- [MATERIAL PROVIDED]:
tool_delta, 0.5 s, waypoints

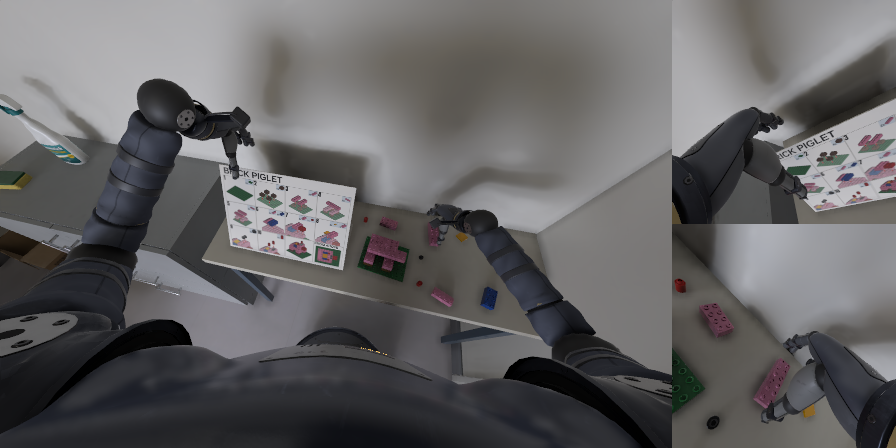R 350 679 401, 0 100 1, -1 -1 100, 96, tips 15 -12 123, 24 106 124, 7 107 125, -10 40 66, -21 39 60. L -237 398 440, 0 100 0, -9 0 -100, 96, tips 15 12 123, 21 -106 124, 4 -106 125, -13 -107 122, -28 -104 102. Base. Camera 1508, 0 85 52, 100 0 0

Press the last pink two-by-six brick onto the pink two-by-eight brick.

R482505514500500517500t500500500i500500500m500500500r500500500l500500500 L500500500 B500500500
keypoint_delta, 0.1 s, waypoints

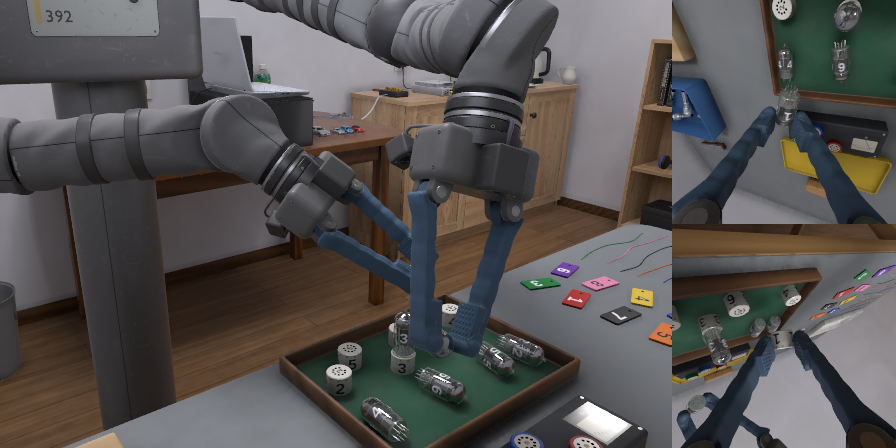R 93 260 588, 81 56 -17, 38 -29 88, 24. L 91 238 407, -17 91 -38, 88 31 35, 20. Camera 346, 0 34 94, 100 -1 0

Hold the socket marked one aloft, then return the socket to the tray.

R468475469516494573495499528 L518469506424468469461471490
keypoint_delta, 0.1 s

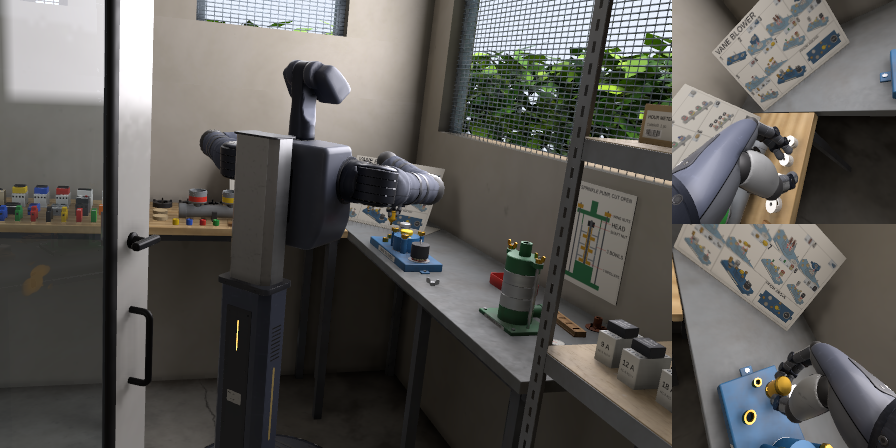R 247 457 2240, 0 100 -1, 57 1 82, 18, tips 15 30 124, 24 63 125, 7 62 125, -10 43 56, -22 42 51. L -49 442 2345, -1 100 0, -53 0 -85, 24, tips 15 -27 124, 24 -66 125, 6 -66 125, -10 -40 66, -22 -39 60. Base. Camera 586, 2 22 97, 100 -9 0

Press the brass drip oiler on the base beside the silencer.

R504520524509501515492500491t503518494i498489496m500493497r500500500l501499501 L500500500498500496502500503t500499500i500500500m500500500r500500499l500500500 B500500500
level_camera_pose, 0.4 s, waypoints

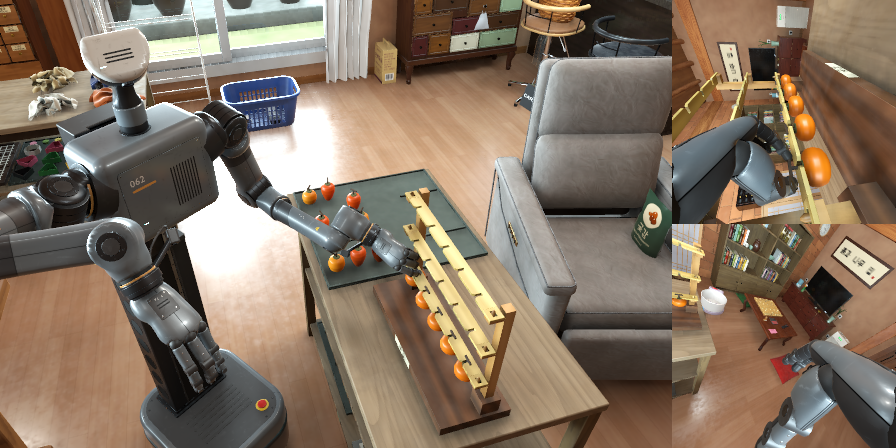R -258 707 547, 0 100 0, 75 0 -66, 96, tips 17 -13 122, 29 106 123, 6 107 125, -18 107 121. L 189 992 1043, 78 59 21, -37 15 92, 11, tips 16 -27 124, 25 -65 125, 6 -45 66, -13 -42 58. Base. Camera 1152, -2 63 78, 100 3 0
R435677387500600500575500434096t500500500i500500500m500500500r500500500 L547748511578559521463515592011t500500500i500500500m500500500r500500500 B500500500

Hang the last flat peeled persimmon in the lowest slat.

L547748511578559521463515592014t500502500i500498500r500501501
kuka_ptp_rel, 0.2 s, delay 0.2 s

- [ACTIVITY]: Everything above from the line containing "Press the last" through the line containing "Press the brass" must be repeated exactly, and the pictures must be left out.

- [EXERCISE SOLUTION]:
Press the last pink two-by-six brick onto the pink two-by-eight brick.

R482505514500500517500t500500500i500500500m500500500r500500500l500500500 L500500500 B500500500
keypoint_delta, 0.1 s, waypoints

R 93 260 588, 81 56 -17, 38 -29 88, 24. L 91 238 407, -17 91 -38, 88 31 35, 20. Camera 346, 0 34 94, 100 -1 0

Hold the socket marked one aloft, then return the socket to the tray.

R468475469516494573495499528 L518469506424468469461471490
keypoint_delta, 0.1 s

R 247 457 2240, 0 100 -1, 57 1 82, 18, tips 15 30 124, 24 63 125, 7 62 125, -10 43 56, -22 42 51. L -49 442 2345, -1 100 0, -53 0 -85, 24, tips 15 -27 124, 24 -66 125, 6 -66 125, -10 -40 66, -22 -39 60. Base. Camera 586, 2 22 97, 100 -9 0

Press the brass drip oiler on the base beside the silencer.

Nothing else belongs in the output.